Im Oktober widmet das Zürcher Programmkino Xenix sein Monatsprogramm dem «Anthropozän» – dem geologischen Zeitalter, in dem Kapitalismus und Konsum zu den stärksten Einflussfaktoren auf die natürliche Umwelt gehören und unter anderem die Klimakrise vorantreiben. Die Filmauswahl umspannt dabei die Kinogeschichte von Buster Keaton bis «Oppenheimer».
Seit seinen Anfängen ist das Kino unentwirrbar mit dem Anthropozän verflochten, schreibt das Kuratierungs-Duo Marius Kuhn (Co-Leitung Programm Xenix) und Jennifer Fay (Professorin am Vanderbilt College of Arts and Science): Immerhin reflektiere der Film stets die Welt, in der er erschaffen wird.
In der Einleitung zu ihrem Filmprogramm beschreibt Fay seinen Titel als «eine Provokation und eine Einladung». Denn in seinen gängigen Definitionen wird das Anthropozän oft in Verbindung gebracht mit der menschengemachten Klimakatastrophe, mit Umweltzerstörung und Ausrottung – etwa dokumentiert in «Koyaanisqatsi» (1982), der das Publikum auf eine berauschende Reise von den Wandmalereien der Hopi bis zu modernen Autobahnen und Skylines mitnimmt. Eine Einladung ist es insofern, als das Programm ein Mosaik darstellt, das uns das Anthropozän in seiner ganzen nuancierten Bandbreite darbietet: eine Anregung zur Diskussion ohne einfache Antworten.
«Das Xenix-Programm stellt ein Mosaik dar, das uns das Anthropozän in seiner ganzen nuancierten Bandbreite darbietet: eine Anregung zur Diskussion ohne einfache Antworten.»
Denn Anthropozän im Kino muss, zum Beispiel, nicht immer apokalyptisch sein: So kämpfte etwa bereits Buster Keaton im Slapstick-Klassiker «Steamboat Bill, Jr.» (1928) gegen einen Zyklon, und Jacques Tati inszenierte mit «Playtime» (1967) eine Satire auf die menschliche Existenz im Labyrinth des Grossstadtdschungels. Auch Disneys «WALL-E» (2008) wagt sich (leicht-)herzig und kinderfreundlich an unseren lauernden Untergang heran – und folgt beinahe wortlos einem liebenswerten kleinen Roboter, der einsam unsere vermüllte, verlassene Erde aufräumt.
Monströser wird es in Ishirō Hondas «Godzilla» (1954) und «The Host» (2006) von «Parasite»-Regisseur Bong Joon-ho.
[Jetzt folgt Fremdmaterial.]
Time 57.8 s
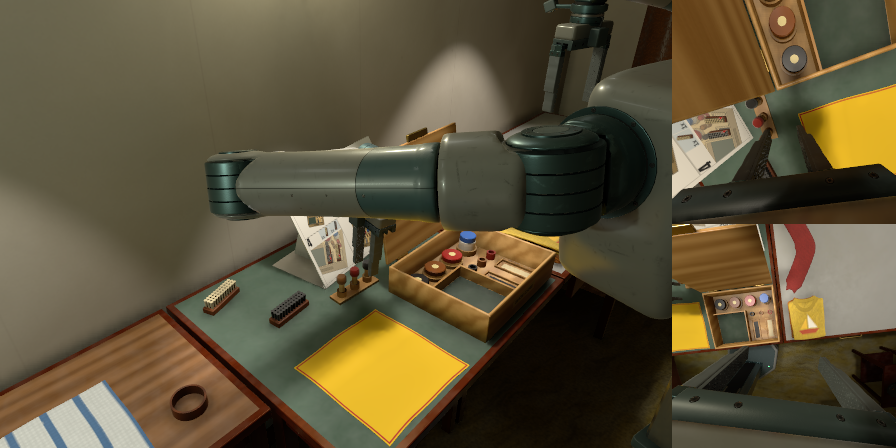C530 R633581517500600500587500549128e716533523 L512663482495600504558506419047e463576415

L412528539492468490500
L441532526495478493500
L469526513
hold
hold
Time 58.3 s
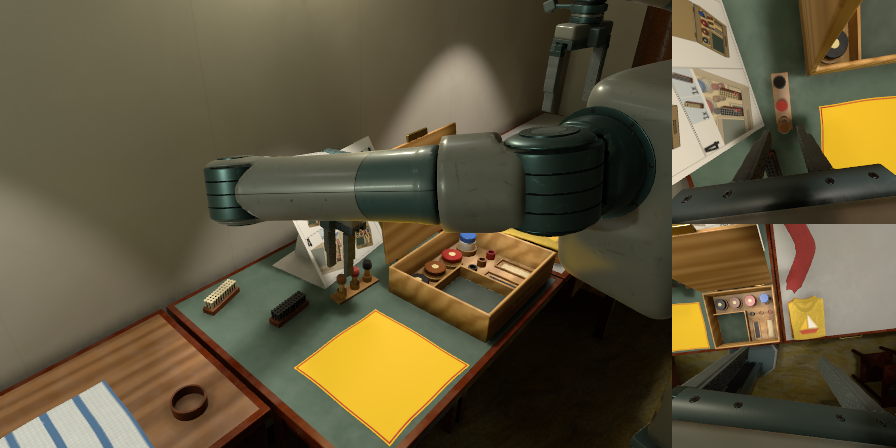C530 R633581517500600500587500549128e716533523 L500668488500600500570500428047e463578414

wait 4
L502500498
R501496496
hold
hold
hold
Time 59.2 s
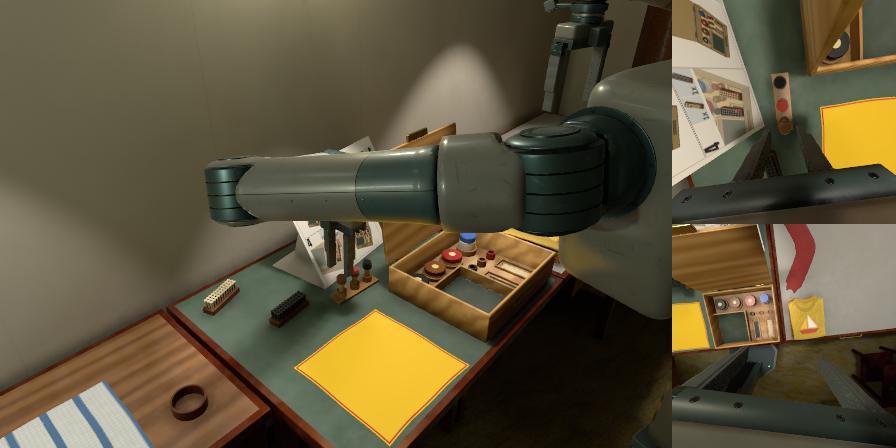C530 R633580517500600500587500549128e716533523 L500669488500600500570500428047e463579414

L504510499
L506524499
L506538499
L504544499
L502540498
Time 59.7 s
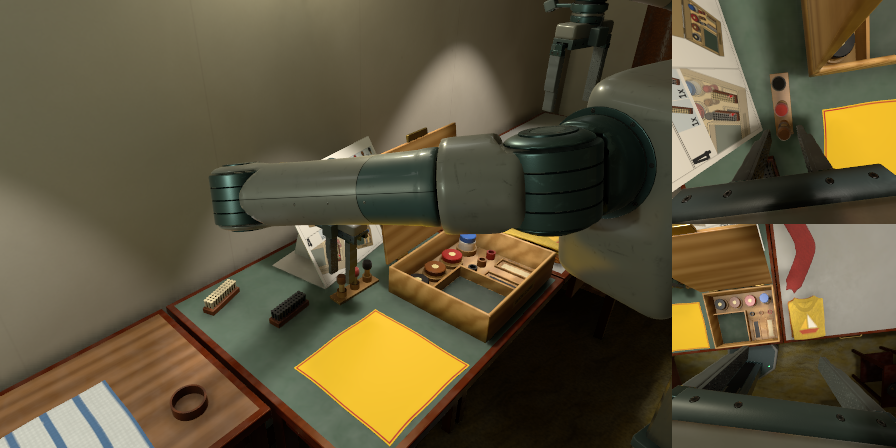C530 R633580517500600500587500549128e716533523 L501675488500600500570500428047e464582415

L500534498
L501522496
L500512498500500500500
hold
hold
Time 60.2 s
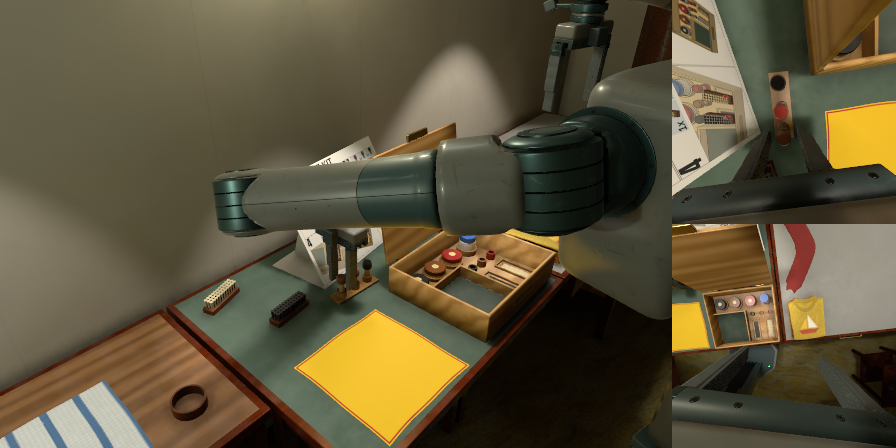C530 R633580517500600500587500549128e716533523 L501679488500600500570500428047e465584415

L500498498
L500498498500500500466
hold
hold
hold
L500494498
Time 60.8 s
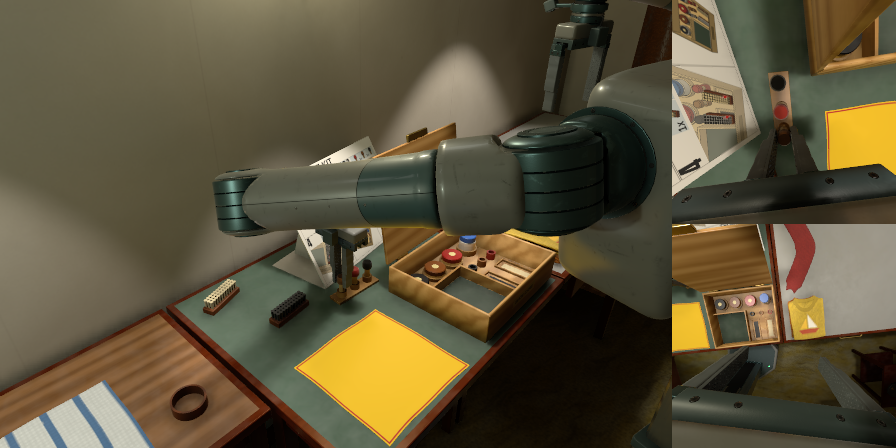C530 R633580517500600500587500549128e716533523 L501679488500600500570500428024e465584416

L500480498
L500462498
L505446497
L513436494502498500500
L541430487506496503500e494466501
Dort verursachen Atombombentests respektive illegale Giftstoffentsorgungen des US-Militärs Mutationen in der lokalen Fauna – mit zerstörerischen Resultaten. Und auch ohne Mutationen sind uns die Tiere im Kino nicht immer wohlgesinnt: Ikonisch beschliessen etwa die titelgebenden Vögel in Alfred Hitchcocks « The Birds» (1963), dass sie genug von uns haben; und Hayao Miyazaki lässt in seiner Animationsfabel «Princess Mononoke» (1997) Natur und Zivilisation einander bekriegen.
«Frederick Wisemans ‹Zoo› zeigt unkommentiert die täglichen Abläufe einer zwiespältigen Institution, die einerseits die Tiere in künstliche Gehege sperrt, andererseits als treibende Kraft in der Arterhaltung wirkt.»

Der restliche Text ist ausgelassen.